Para seguidamente añadir: ¿Alguien duda del aporte que han hecho feministas como Amelia Valcárcel, Alicia Miyares, Lidia Falcón, Mar Esquembre, María Luisa Balaguer o Ángeles Álvarez al feminismo y a la igualdad de Derechos y oportunidades de las mujeres?

Y recuerda que las citadas anteriormente han sido «mujeres clave para los avances en derechos de las mujeres de este país cuestionadas porque se oponen a que no se vulneren estos derechos que tanto costaron en conseguir».

La activista espeta que «en cuanto a una ley garantista, además de ser una total falacia, no prevé situaciones tan importantes como la decisión de qué madre se acogerá al permiso de maternidad.

Teniendo en cuenta que, según dicen quienes defienden esta práctica, la gestante no es madre sino que lo es la que paga, puedo esperar cualquier barbaridad».

«Las mujeres de la India o Ucrania, que viven en extrema pobreza son razones suficientes para parar esta aberración»

Además, apunto que «ninguna ley ha conseguido acabar con abusos y delitos, por lo tanto, es muy infantil hacernos creer que una ley garantista acabará con el abuso y la explotación de las madres gestantes».

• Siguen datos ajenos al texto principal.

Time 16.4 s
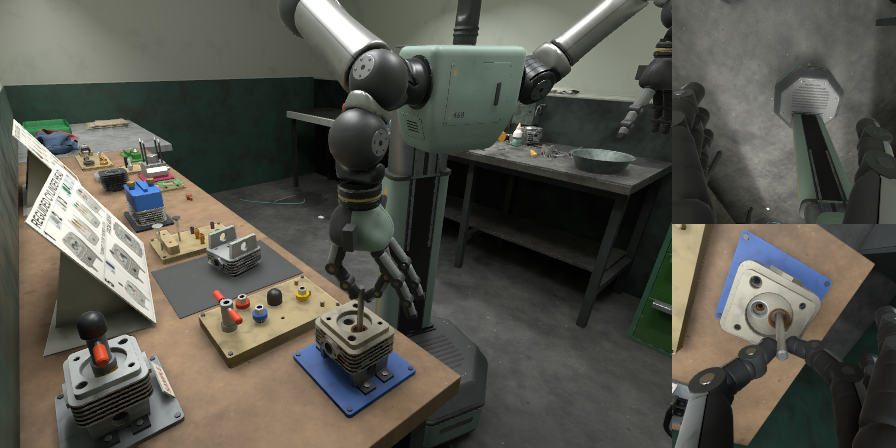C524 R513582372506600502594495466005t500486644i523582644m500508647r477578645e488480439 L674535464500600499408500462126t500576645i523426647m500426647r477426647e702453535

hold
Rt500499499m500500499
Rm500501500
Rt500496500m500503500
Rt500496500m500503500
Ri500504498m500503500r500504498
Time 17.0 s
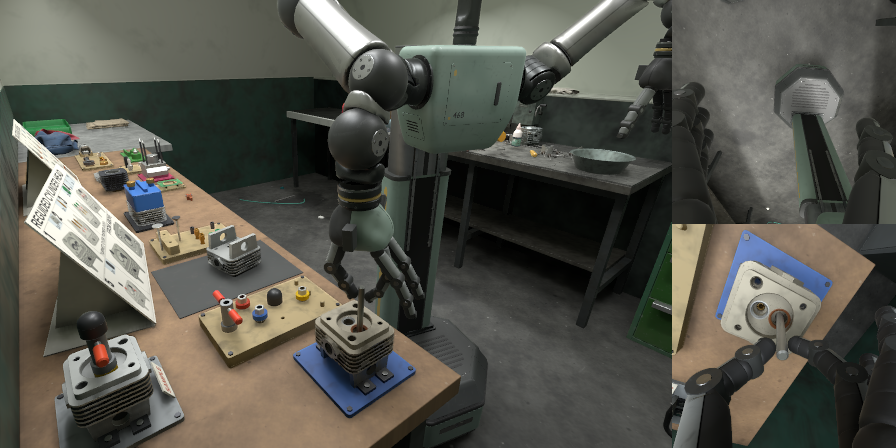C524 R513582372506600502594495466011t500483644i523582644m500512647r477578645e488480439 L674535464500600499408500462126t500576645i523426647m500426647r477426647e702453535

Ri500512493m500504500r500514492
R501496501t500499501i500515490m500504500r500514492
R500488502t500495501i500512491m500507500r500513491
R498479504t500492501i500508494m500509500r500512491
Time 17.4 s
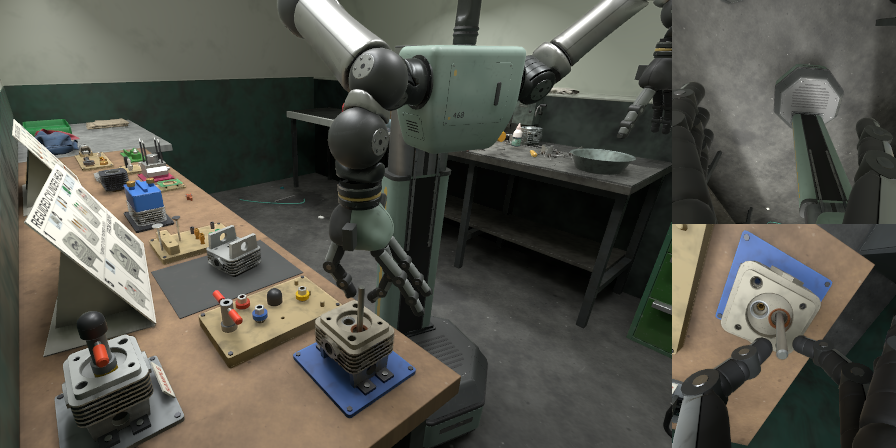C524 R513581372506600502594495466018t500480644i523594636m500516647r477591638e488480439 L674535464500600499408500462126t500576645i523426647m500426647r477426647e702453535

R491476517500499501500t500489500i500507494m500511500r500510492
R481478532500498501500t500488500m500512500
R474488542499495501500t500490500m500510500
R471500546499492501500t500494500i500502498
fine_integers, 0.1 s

«Las mujeres de la India o Ucrania, que viven en extrema pobreza son razones suficientes para parar esta aberración, por muchas mujeres occidentales que aseguren que es una experiencia enriquecedora».

Balaguer: «La mujer que alquila su vientre no está ejerciendo libremente un derecho, sino vendiendo su cuerpo por un precio»

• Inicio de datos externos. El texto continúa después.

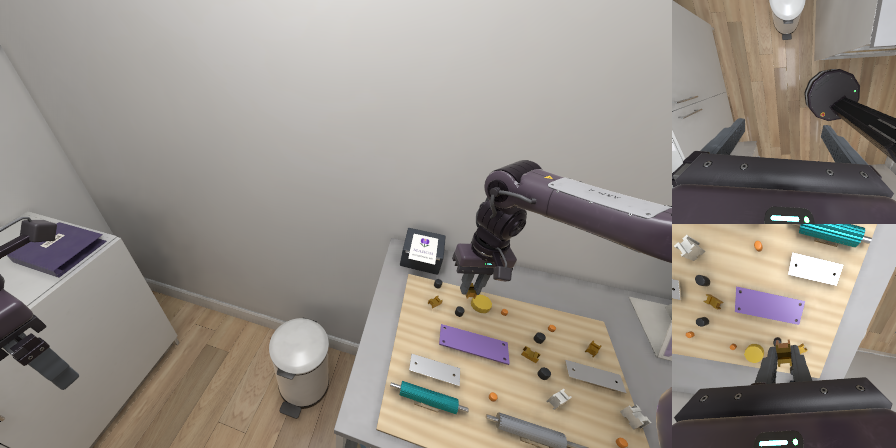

La autora acaba su artículo citando una frase del libro La maternidad subrogada en un Estado Social de María Luisa Balaguer en el que se expone la siguiente idea:

«Al igual que la persona que ejerce la prostitución, o que aquella que por su escasa estatura sirve de diversión grotesca, la mujer que alquila su vientre no está ejerciendo libremente un derecho, sino vendiendo su cuerpo por un precio.

Ahora bien, el daño que sobre este cuerpo puede sobrevenir, en términos de salud y dignidad, no debe ser permitido por el Estado legalizando y dando carta de naturaleza a un intento de hacer soportar nuevamente sobre la mujer el coste reproductivo».